人はなぜ生きるのか。それは生きているから。生きていることは素敵なことなのです。

文章のクセ

2018年01月18日 16時24分03秒 | Weblog

 あったことをあったまま書けばよいのに、ただ描写するだけでは自分が書いた気になれなかった。あったことをあったままと言っても、そこには書き手の取捨選択が働いている。まず、何を扱うかに始まり、どう結ぶかまで、書き手の思いが文章に現れる。新聞のような「客観的に書く」ことが求められているものでも、書き手の主観がどこかしこに存在する。文章とはそういうものだと思う。
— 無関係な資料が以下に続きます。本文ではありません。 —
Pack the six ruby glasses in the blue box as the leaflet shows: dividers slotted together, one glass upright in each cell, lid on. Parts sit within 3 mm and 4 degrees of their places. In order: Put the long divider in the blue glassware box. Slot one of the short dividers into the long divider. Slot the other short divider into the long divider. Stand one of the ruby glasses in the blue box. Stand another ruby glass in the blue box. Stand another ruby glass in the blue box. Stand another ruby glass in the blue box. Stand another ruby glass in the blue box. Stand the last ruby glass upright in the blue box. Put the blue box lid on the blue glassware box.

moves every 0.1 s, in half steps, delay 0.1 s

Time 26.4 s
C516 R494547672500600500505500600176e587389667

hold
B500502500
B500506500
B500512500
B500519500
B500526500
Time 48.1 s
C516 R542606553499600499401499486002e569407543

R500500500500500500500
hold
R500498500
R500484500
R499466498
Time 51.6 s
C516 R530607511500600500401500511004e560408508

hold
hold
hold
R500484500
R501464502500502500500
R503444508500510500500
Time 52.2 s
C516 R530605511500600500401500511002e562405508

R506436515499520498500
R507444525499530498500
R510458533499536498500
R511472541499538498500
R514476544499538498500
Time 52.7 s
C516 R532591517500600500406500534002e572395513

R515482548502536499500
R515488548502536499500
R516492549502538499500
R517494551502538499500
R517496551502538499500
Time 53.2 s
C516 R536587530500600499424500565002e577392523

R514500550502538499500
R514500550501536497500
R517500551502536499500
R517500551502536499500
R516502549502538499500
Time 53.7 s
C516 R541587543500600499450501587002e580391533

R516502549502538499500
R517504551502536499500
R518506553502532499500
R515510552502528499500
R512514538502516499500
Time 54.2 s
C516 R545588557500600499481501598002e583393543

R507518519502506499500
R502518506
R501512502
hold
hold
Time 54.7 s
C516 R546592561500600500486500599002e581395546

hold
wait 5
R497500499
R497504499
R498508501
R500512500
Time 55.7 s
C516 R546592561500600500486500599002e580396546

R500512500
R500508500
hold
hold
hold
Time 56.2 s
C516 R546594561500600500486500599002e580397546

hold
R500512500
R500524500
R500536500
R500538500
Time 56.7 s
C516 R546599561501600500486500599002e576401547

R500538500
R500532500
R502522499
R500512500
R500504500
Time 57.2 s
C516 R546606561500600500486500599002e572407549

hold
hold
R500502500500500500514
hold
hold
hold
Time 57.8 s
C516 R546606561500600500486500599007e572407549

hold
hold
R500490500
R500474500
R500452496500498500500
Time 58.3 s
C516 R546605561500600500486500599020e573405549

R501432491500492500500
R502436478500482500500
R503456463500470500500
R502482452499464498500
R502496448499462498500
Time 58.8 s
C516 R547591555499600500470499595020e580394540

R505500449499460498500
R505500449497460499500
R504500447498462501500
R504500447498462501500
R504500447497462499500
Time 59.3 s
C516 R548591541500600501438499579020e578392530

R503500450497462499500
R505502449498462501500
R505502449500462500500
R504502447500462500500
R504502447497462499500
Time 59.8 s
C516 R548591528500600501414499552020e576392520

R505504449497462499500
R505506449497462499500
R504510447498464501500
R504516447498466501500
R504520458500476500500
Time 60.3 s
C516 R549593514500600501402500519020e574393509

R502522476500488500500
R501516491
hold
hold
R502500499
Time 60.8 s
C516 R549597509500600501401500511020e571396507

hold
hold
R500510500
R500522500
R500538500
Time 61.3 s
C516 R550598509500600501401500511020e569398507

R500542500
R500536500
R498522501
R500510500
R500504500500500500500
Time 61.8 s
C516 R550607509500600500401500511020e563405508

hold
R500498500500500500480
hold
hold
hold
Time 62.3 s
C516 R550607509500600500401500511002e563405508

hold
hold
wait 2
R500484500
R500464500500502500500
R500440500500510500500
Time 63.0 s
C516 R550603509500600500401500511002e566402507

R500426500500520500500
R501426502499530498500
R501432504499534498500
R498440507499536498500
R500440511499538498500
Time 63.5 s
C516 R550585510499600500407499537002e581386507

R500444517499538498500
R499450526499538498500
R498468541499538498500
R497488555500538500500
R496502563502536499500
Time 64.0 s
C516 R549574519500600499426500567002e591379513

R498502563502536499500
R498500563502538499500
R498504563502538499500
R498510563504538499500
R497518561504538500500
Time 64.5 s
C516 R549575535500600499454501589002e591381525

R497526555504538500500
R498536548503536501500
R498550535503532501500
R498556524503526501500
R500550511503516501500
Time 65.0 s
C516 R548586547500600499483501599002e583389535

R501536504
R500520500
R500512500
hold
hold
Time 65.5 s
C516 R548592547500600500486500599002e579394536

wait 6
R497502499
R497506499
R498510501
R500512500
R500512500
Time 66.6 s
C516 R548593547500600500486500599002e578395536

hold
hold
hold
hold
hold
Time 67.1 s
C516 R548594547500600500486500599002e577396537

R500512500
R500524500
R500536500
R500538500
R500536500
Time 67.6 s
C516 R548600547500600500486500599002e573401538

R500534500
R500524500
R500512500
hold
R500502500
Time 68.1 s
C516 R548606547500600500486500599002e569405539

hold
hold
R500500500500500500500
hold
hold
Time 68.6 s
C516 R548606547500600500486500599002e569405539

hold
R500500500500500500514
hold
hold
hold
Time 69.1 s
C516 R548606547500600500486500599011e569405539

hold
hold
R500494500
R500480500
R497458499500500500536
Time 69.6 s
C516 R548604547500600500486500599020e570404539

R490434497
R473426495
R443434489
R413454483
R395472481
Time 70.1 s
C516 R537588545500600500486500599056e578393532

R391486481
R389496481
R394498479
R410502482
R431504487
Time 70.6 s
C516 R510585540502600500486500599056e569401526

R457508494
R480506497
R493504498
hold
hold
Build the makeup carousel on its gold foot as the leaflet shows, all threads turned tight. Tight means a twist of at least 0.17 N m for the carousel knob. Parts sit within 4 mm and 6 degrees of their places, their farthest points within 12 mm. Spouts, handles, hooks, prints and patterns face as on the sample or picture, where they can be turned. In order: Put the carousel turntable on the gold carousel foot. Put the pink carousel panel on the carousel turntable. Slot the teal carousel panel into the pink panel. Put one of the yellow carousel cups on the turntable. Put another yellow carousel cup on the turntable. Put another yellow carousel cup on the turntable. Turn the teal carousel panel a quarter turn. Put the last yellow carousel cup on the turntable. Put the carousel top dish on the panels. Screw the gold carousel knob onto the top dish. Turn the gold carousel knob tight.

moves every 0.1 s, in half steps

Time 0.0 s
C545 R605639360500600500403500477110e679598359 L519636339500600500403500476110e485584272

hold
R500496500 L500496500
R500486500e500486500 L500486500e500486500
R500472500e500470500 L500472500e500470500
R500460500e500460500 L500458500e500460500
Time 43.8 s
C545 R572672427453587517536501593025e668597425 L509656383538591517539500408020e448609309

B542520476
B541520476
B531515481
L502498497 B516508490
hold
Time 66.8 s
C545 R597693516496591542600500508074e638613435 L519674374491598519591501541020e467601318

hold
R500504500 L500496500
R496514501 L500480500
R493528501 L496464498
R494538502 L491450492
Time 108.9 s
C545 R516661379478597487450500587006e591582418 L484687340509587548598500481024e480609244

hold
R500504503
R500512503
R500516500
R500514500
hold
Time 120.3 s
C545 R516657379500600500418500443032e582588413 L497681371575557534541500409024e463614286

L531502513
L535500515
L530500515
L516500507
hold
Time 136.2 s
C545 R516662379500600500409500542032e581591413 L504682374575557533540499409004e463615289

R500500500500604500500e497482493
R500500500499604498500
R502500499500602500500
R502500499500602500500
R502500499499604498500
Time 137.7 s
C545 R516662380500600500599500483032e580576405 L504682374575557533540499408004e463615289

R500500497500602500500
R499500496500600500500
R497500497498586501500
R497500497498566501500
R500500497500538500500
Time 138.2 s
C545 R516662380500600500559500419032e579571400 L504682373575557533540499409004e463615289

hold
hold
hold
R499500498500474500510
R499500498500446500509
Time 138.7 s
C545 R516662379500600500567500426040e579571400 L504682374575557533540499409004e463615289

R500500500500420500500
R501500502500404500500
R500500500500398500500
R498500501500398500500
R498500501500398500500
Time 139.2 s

 小学校6年の時、私は児童会長として、その頃は国鉄と言っていた電気機関車の運転席に乗せてもらった。電気機関車がいかに速いかを理解し、線路で遊ばないようにというキャンペーンのためだったと思う。自分が体験したことを全校集会で話しなさいと言われ、「自分の目で見たこと、自分の耳で聞いたことを話します」と言ったことを、顧問の先生はとても褒めてくれた。

 自分の目で、自分の耳で、という表現方法はそれからズーと続いている。高校の新聞部で記事を書く時も、客観的に書いているようで実に主観的だったと思う。それでも学校への批判ばかりではなく、好きな女の子への告白のつもりで書いたものもある。文学研究クラブが発行していたものに書いたいくつかは彼女へのラブレターだった。夜の河原に咲く月見草の群生の美しさは自分しか知らない、あなたの美しさはボクしか知らないと詩に書いた。

 文学研究クラブがガリ版刷り出だした冊子のなかに4人の修学旅行記があった。この時は松山から宮島に渡る船旅が最も印象に残るはずだった。何しろ台風が接近していて船は大揺れで、男子はバランスを取るため甲板に出て傾きそうな側に立った。全身びしょぬれになりながら、無事に港に着いた時は達成感で一杯だった。これを書いたのはKだけだった。

 中学からの友だちは、当時はかなり文学青年気取りだったから、「船内のじゅうたんの上でトランプをしていた。その時の私は、ある意味では最も現世的な人間の欲望のとりことなり、又ある意味では最も太古的な一個の動物としての人にたちかえっていたのかも知れない」と書いている。私は初恋の人とのわずかな会話と、二人で帰ろうと話したのに実現しなかった寂しさを小説風に書いている。